Understanding the story
1. Where and when does this story take place?
2. What strikes you about the description of the street at the beginning?
3. Does Mrs Drover feel at home in her own house?
4. What sort of a man is the caretaker?
5. What catches Mrs Drover's attention as she is about to go upstairs?
6. What change in atmosphere has taken place when Mrs Drover looks out of her bedroom window? How does this affect the atmosphere of the story?
7. Why does the letter frighten Mrs Drover?
8. How is this fear reflected in the description of her?
9. How is she affected by the striking of the clock?
10. Describe her relationship towards her fiance.
11. What does the man say that has relevance to Mrs Drover's present situation?
12. Was she really in love with him? Give evidence from the text.
13. How did she behave after the news of her fiance's presumed death?
14. Did she remember her promise?
15. "In this house the years piled up". What does this phrase mean and how does it describe her relations to the past?
16. In what way does the empty house affect her mood and her sense of reality?
17. Can she find a rational explanation for the letter's presence? Can you?
18. Why doesn't Mrs Drover leave the house immediately?
19. What aspect is missing from her memories of August 1916, and why is it important?
20. how does the description of the street increase the sinister atmosphere of the story?
2l.
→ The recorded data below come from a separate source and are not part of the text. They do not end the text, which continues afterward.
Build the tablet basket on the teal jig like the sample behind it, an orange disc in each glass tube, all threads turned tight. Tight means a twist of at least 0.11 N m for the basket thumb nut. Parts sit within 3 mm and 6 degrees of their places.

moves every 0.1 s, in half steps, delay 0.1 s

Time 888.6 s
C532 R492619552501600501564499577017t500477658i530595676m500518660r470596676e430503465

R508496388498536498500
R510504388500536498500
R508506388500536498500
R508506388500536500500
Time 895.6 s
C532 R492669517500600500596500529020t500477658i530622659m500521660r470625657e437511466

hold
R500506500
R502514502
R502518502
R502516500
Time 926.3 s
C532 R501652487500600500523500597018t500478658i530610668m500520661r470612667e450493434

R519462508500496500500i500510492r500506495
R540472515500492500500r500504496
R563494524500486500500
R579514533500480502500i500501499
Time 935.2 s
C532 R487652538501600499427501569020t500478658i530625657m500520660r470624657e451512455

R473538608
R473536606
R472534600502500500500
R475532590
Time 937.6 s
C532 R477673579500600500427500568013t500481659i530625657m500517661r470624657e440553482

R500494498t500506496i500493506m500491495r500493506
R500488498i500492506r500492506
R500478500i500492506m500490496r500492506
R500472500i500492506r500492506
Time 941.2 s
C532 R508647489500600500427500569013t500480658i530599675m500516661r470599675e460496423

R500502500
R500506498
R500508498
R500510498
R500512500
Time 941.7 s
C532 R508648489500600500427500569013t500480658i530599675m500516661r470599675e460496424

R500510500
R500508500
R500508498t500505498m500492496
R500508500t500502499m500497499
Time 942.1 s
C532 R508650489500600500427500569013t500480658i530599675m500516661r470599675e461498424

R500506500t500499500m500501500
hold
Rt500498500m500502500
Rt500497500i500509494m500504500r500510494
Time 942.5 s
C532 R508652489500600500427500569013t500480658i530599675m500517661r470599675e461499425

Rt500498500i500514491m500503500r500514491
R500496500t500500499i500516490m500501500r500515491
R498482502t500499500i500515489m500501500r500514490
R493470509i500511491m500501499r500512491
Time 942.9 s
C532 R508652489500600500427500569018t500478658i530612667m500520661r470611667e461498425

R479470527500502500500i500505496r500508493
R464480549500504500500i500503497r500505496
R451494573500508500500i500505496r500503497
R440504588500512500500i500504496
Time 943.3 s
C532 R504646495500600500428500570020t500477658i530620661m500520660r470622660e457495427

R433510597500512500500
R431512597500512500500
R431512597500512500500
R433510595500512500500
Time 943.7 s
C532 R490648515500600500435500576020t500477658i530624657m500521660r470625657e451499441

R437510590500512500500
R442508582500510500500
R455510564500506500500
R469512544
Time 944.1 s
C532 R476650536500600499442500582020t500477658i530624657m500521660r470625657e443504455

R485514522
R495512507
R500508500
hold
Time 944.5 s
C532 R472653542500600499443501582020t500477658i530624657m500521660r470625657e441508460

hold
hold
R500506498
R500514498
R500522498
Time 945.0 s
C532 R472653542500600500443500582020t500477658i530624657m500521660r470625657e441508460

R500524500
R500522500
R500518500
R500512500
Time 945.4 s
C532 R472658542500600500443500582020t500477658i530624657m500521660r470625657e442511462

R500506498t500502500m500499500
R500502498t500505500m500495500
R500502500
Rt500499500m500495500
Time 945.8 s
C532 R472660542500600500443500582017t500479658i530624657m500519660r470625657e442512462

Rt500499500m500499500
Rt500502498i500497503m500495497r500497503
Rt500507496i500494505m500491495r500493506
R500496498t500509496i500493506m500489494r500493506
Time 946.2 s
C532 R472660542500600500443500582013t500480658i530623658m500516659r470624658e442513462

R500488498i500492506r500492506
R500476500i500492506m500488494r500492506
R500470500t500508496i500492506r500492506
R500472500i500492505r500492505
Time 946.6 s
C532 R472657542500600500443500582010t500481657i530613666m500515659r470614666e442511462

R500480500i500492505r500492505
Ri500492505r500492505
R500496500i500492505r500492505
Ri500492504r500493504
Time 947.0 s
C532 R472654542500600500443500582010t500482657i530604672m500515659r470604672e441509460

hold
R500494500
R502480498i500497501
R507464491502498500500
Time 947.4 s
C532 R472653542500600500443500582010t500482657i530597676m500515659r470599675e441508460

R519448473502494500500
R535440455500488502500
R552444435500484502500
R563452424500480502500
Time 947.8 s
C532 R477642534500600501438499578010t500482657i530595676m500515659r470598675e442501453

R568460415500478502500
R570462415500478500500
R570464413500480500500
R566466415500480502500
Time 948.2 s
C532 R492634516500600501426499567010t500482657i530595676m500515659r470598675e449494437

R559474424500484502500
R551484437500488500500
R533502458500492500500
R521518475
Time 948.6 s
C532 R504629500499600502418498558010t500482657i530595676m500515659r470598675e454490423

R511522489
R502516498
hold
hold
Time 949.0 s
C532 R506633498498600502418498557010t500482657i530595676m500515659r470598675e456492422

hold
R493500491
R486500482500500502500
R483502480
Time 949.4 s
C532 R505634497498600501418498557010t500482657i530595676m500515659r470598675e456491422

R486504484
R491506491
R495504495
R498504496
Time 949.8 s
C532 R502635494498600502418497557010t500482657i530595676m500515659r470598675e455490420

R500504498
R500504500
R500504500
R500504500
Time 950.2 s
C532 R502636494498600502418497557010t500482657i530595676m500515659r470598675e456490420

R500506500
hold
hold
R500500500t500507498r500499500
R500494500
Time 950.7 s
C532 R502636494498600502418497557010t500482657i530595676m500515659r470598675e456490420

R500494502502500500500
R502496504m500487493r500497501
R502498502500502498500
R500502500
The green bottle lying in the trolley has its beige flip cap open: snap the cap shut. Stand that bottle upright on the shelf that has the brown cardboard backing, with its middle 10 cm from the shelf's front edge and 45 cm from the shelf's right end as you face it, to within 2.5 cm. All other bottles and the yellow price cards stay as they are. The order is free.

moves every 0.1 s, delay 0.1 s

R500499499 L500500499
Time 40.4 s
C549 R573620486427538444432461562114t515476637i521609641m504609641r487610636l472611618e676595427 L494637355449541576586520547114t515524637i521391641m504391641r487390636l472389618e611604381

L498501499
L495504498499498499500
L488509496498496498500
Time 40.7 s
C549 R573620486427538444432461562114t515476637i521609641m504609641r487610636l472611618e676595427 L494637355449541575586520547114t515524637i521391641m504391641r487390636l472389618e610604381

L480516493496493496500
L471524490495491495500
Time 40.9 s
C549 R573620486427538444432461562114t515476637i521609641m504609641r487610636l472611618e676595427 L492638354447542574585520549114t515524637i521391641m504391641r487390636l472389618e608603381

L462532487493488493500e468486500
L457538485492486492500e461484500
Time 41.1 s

What happens before she gets into the taxi that might have warned her?
22. Who is the taxi-driver?
Style and language
1. How would you describe the style of the story, particularly the vocabulary used? How does it compare, for example, to Sillitoe's style in the preceding story? Give examples from the text.
2. Imagery. In this story, many inanimate objects (furniture etc.) described as if they were living things. Find examples. What effect this have on the atmosphere of the story?
3. Find examples of internal monologue and say how they reveal to Mrs Drover's growing sense of alarm.
Further discussion
1. Could this story really have happened? Can you think of a logical explanation for the ending?
2. Was there anything "demonic" in the relationship between Kathleen and her "lover"? Quote from the text.
3. How does Mrs Drover's character change from the beginning of the story to the end? How does the author convey this change?
4. Do you think it is fair for the "demon lover" to come for Mrs Drover after having kept her waiting for so many years? What symbol of her promise does she still bear? In what other contexts have you come across marks of this kind?
5. "Things done in our youth and now long forgotten have a strange way upsetting our lives when we least expect them to". Discuss this statement in relation to the story and your own experience.
6. This story is not a horror story, but it contains several elements of this genre. Discuss the similarities and differences.
7. Give a full stylistic analysis of the text.